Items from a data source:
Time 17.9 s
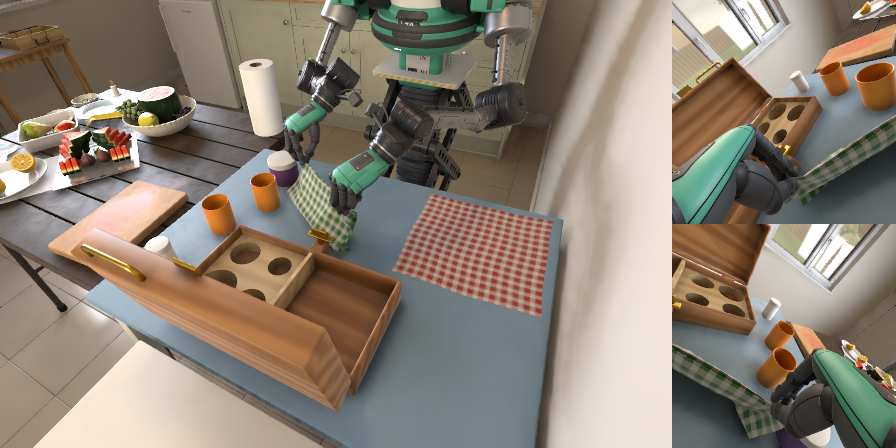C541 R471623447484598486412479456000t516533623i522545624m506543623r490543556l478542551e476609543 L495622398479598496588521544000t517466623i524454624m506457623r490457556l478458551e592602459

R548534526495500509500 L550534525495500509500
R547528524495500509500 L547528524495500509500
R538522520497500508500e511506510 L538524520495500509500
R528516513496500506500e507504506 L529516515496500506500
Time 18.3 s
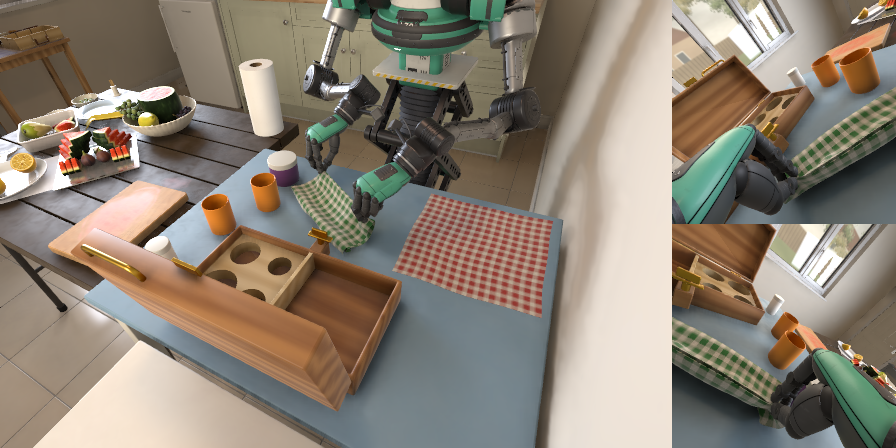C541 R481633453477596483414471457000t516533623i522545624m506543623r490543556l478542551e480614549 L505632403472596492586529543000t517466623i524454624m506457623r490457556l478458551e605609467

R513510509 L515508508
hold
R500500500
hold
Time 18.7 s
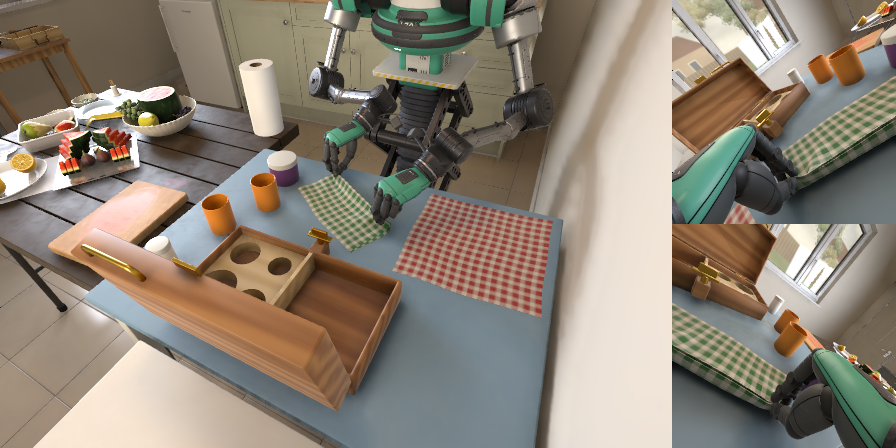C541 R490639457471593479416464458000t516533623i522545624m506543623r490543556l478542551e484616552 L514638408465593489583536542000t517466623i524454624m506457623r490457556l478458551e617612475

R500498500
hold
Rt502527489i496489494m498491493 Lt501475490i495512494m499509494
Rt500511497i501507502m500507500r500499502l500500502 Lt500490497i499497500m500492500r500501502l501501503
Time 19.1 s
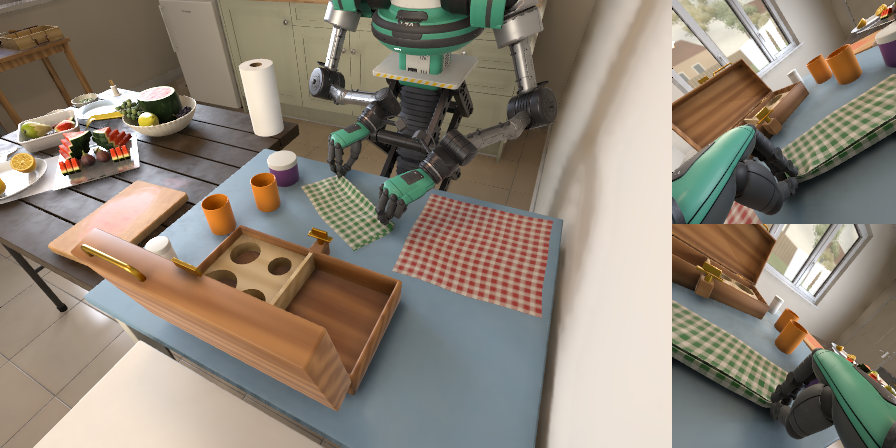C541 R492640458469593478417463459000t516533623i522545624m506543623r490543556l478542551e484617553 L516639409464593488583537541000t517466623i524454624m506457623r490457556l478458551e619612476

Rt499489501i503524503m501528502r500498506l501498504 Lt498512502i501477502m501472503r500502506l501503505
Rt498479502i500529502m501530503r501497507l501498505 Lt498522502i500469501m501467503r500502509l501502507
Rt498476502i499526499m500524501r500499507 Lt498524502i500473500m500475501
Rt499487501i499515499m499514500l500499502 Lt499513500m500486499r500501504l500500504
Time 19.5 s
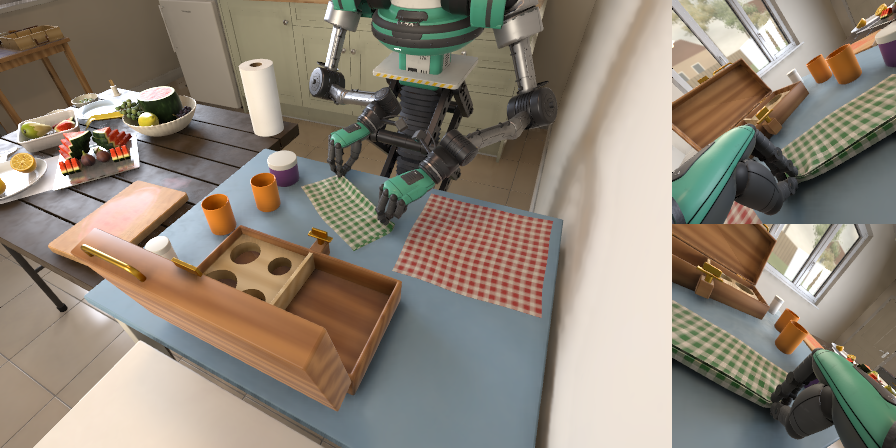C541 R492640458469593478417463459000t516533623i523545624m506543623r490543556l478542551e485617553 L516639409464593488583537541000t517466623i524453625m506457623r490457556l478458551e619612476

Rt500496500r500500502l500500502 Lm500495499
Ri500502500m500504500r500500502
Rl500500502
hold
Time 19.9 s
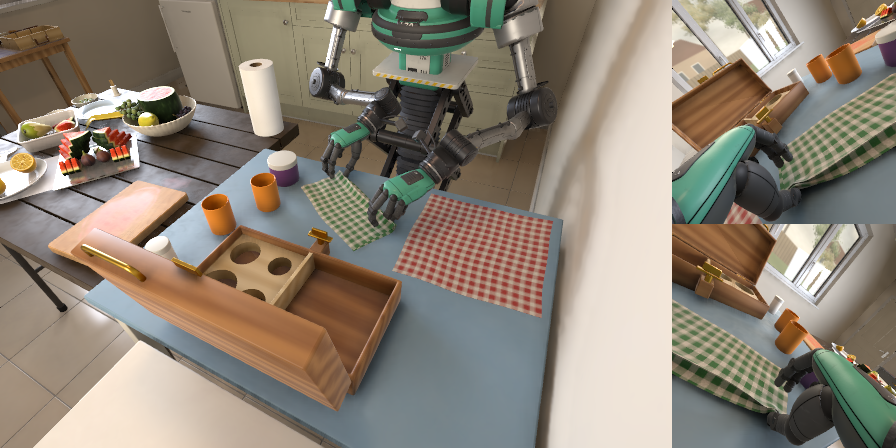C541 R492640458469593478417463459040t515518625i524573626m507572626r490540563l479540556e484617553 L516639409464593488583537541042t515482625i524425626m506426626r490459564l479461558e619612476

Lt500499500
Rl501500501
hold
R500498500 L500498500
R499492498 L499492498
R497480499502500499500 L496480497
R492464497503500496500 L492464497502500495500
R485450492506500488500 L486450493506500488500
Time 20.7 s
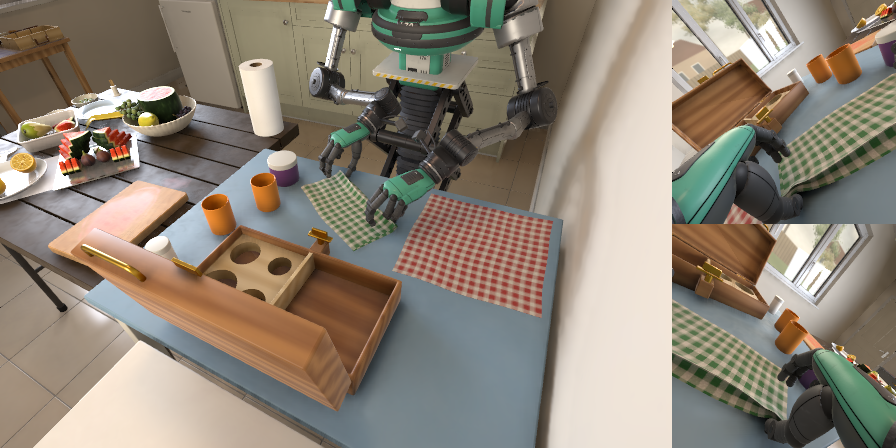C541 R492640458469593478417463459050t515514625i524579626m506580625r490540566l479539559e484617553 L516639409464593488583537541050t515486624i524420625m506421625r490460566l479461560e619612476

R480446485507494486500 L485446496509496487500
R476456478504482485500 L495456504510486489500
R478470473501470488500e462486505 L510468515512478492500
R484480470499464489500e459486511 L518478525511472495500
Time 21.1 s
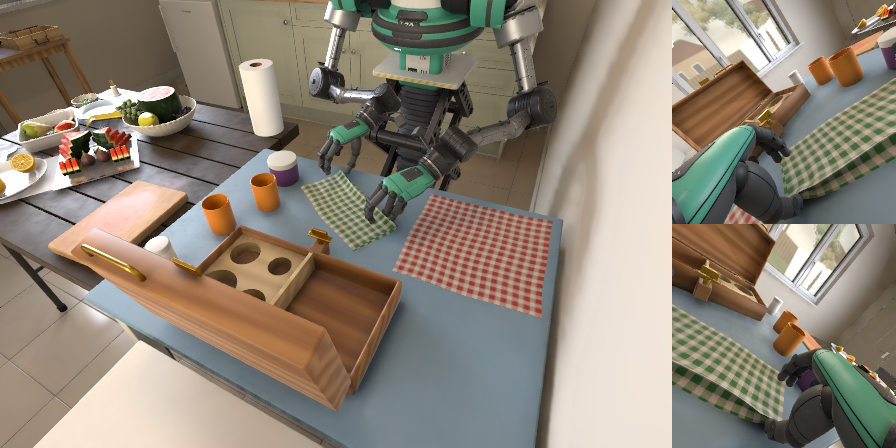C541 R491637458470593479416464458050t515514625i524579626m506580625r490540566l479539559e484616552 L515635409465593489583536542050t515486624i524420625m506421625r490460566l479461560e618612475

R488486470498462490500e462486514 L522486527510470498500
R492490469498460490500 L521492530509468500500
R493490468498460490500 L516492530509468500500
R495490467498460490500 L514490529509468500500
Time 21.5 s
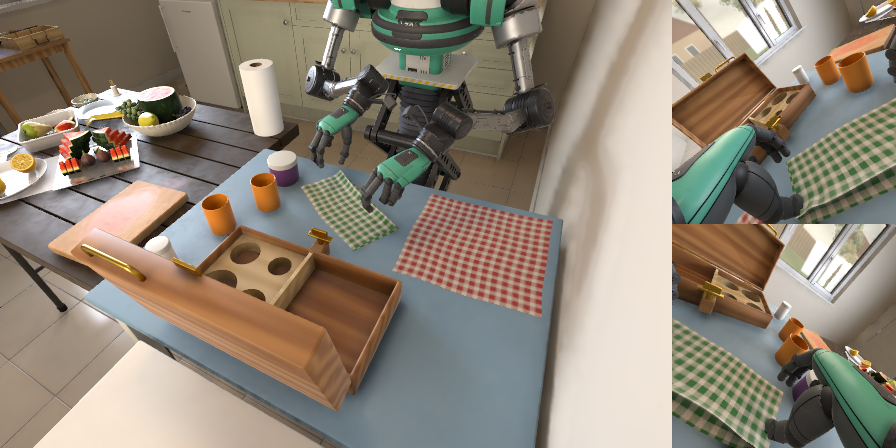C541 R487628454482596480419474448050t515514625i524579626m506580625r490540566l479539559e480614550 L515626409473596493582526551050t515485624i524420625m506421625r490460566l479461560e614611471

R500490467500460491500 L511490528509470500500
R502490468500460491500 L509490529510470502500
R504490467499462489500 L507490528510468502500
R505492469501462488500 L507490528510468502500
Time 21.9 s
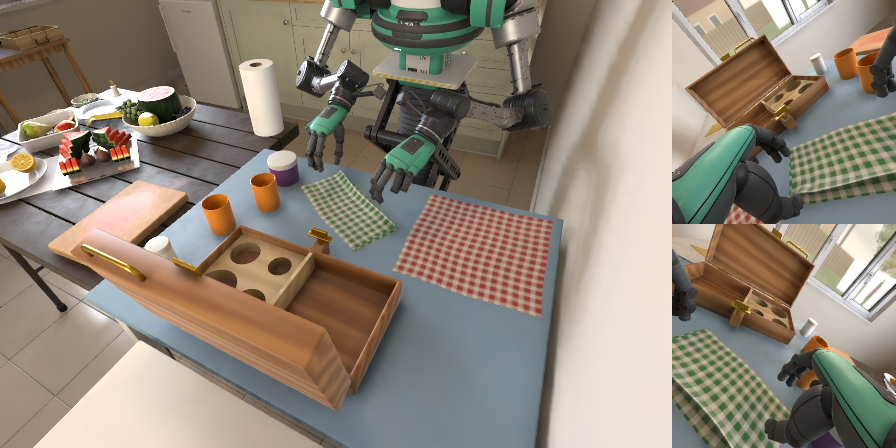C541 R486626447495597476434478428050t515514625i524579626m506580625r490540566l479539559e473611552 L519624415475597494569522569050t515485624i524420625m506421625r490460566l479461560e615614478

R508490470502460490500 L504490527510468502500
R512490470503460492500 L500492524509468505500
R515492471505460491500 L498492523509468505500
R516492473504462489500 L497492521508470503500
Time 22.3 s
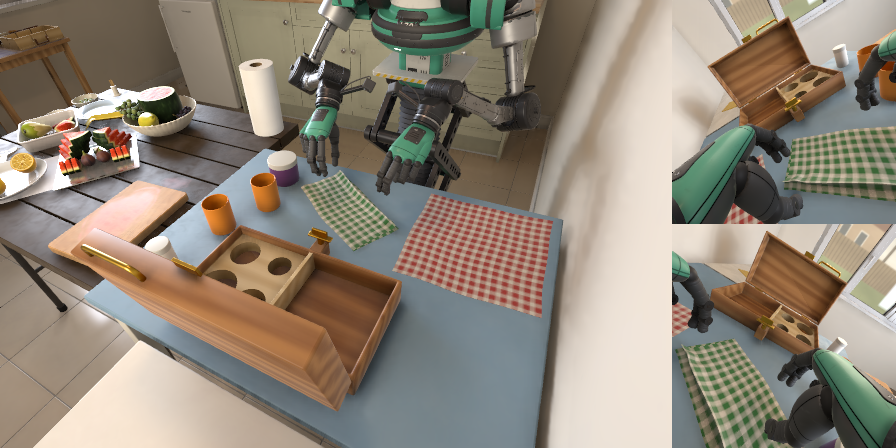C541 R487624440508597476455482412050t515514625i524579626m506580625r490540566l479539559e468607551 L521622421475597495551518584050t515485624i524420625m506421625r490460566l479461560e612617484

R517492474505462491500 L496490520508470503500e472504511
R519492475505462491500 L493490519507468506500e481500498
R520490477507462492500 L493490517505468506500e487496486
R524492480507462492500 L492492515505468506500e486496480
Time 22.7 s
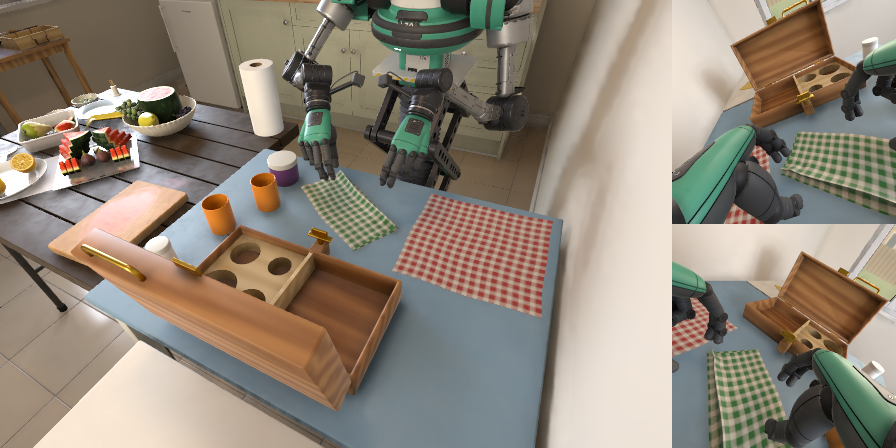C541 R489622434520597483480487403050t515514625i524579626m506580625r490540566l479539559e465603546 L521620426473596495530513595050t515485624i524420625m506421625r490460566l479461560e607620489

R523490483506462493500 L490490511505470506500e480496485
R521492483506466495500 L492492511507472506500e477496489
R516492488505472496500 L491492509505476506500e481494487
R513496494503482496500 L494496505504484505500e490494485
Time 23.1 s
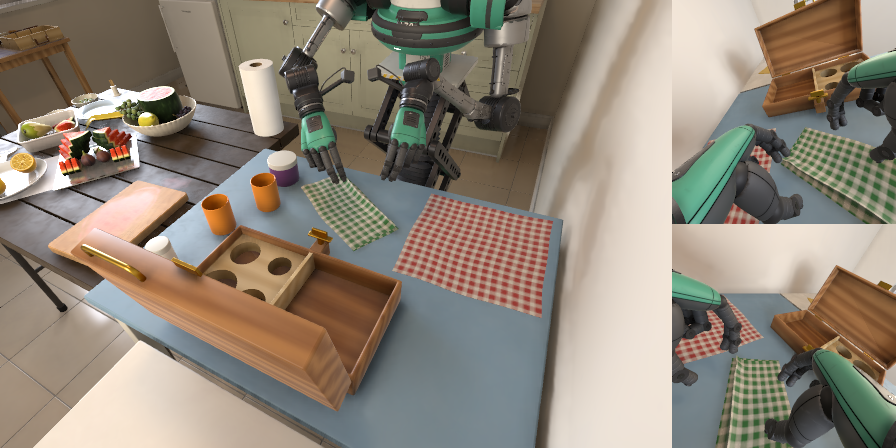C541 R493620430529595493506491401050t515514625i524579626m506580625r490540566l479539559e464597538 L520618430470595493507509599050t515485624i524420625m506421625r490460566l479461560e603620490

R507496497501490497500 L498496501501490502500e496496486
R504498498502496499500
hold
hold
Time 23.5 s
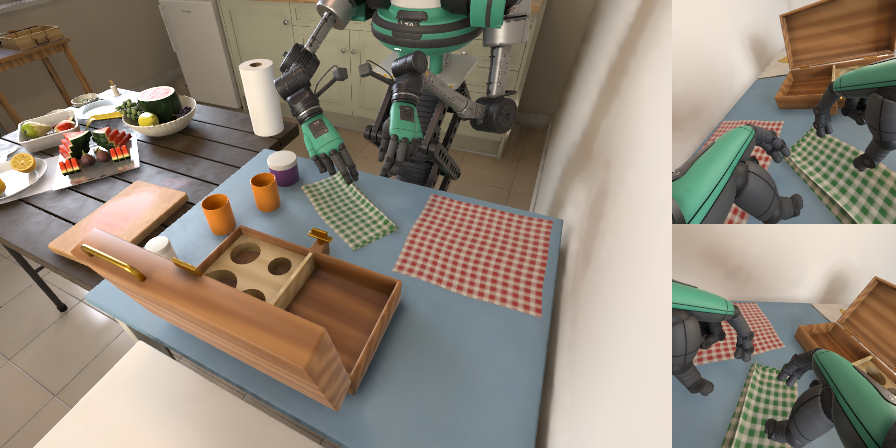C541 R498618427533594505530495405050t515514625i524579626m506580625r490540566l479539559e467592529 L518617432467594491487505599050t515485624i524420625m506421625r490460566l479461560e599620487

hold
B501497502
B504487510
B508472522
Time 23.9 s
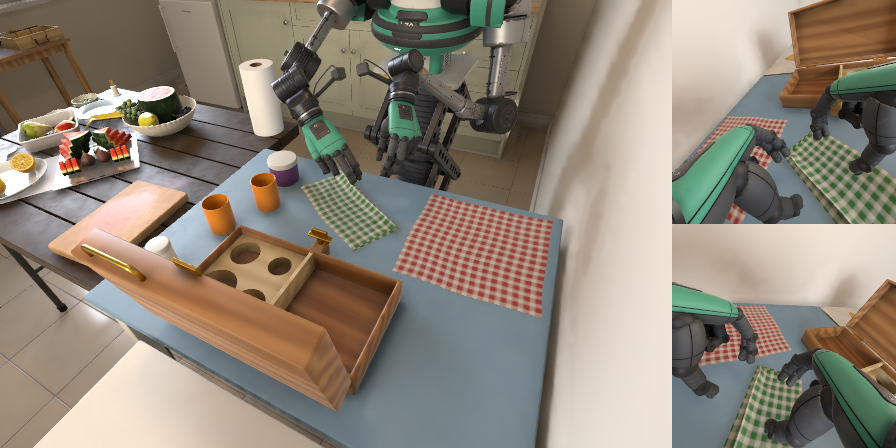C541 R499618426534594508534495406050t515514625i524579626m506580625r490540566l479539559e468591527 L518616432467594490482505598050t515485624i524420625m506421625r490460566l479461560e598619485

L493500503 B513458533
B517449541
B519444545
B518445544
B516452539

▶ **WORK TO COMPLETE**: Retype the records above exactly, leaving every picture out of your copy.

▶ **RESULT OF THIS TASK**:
Time 17.9 s
C541 R471623447484598486412479456000t516533623i522545624m506543623r490543556l478542551e476609543 L495622398479598496588521544000t517466623i524454624m506457623r490457556l478458551e592602459

R548534526495500509500 L550534525495500509500
R547528524495500509500 L547528524495500509500
R538522520497500508500e511506510 L538524520495500509500
R528516513496500506500e507504506 L529516515496500506500
Time 18.3 s
C541 R481633453477596483414471457000t516533623i522545624m506543623r490543556l478542551e480614549 L505632403472596492586529543000t517466623i524454624m506457623r490457556l478458551e605609467

R513510509 L515508508
hold
R500500500
hold
Time 18.7 s
C541 R490639457471593479416464458000t516533623i522545624m506543623r490543556l478542551e484616552 L514638408465593489583536542000t517466623i524454624m506457623r490457556l478458551e617612475

R500498500
hold
Rt502527489i496489494m498491493 Lt501475490i495512494m499509494
Rt500511497i501507502m500507500r500499502l500500502 Lt500490497i499497500m500492500r500501502l501501503
Time 19.1 s
C541 R492640458469593478417463459000t516533623i522545624m506543623r490543556l478542551e484617553 L516639409464593488583537541000t517466623i524454624m506457623r490457556l478458551e619612476

Rt499489501i503524503m501528502r500498506l501498504 Lt498512502i501477502m501472503r500502506l501503505
Rt498479502i500529502m501530503r501497507l501498505 Lt498522502i500469501m501467503r500502509l501502507
Rt498476502i499526499m500524501r500499507 Lt498524502i500473500m500475501
Rt499487501i499515499m499514500l500499502 Lt499513500m500486499r500501504l500500504
Time 19.5 s
C541 R492640458469593478417463459000t516533623i523545624m506543623r490543556l478542551e485617553 L516639409464593488583537541000t517466623i524453625m506457623r490457556l478458551e619612476

Rt500496500r500500502l500500502 Lm500495499
Ri500502500m500504500r500500502
Rl500500502
hold
Time 19.9 s
C541 R492640458469593478417463459040t515518625i524573626m507572626r490540563l479540556e484617553 L516639409464593488583537541042t515482625i524425626m506426626r490459564l479461558e619612476

Lt500499500
Rl501500501
hold
R500498500 L500498500
R499492498 L499492498
R497480499502500499500 L496480497
R492464497503500496500 L492464497502500495500
R485450492506500488500 L486450493506500488500
Time 20.7 s
C541 R492640458469593478417463459050t515514625i524579626m506580625r490540566l479539559e484617553 L516639409464593488583537541050t515486624i524420625m506421625r490460566l479461560e619612476

R480446485507494486500 L485446496509496487500
R476456478504482485500 L495456504510486489500
R478470473501470488500e462486505 L510468515512478492500
R484480470499464489500e459486511 L518478525511472495500
Time 21.1 s
C541 R491637458470593479416464458050t515514625i524579626m506580625r490540566l479539559e484616552 L515635409465593489583536542050t515486624i524420625m506421625r490460566l479461560e618612475

R488486470498462490500e462486514 L522486527510470498500
R492490469498460490500 L521492530509468500500
R493490468498460490500 L516492530509468500500
R495490467498460490500 L514490529509468500500
Time 21.5 s
C541 R487628454482596480419474448050t515514625i524579626m506580625r490540566l479539559e480614550 L515626409473596493582526551050t515485624i524420625m506421625r490460566l479461560e614611471

R500490467500460491500 L511490528509470500500
R502490468500460491500 L509490529510470502500
R504490467499462489500 L507490528510468502500
R505492469501462488500 L507490528510468502500
Time 21.9 s
C541 R486626447495597476434478428050t515514625i524579626m506580625r490540566l479539559e473611552 L519624415475597494569522569050t515485624i524420625m506421625r490460566l479461560e615614478

R508490470502460490500 L504490527510468502500
R512490470503460492500 L500492524509468505500
R515492471505460491500 L498492523509468505500
R516492473504462489500 L497492521508470503500
Time 22.3 s
C541 R487624440508597476455482412050t515514625i524579626m506580625r490540566l479539559e468607551 L521622421475597495551518584050t515485624i524420625m506421625r490460566l479461560e612617484

R517492474505462491500 L496490520508470503500e472504511
R519492475505462491500 L493490519507468506500e481500498
R520490477507462492500 L493490517505468506500e487496486
R524492480507462492500 L492492515505468506500e486496480
Time 22.7 s
C541 R489622434520597483480487403050t515514625i524579626m506580625r490540566l479539559e465603546 L521620426473596495530513595050t515485624i524420625m506421625r490460566l479461560e607620489

R523490483506462493500 L490490511505470506500e480496485
R521492483506466495500 L492492511507472506500e477496489
R516492488505472496500 L491492509505476506500e481494487
R513496494503482496500 L494496505504484505500e490494485
Time 23.1 s
C541 R493620430529595493506491401050t515514625i524579626m506580625r490540566l479539559e464597538 L520618430470595493507509599050t515485624i524420625m506421625r490460566l479461560e603620490

R507496497501490497500 L498496501501490502500e496496486
R504498498502496499500
hold
hold
Time 23.5 s
C541 R498618427533594505530495405050t515514625i524579626m506580625r490540566l479539559e467592529 L518617432467594491487505599050t515485624i524420625m506421625r490460566l479461560e599620487

hold
B501497502
B504487510
B508472522
Time 23.9 s
C541 R499618426534594508534495406050t515514625i524579626m506580625r490540566l479539559e468591527 L518616432467594490482505598050t515485624i524420625m506421625r490460566l479461560e598619485

L493500503 B513458533
B517449541
B519444545
B518445544
B516452539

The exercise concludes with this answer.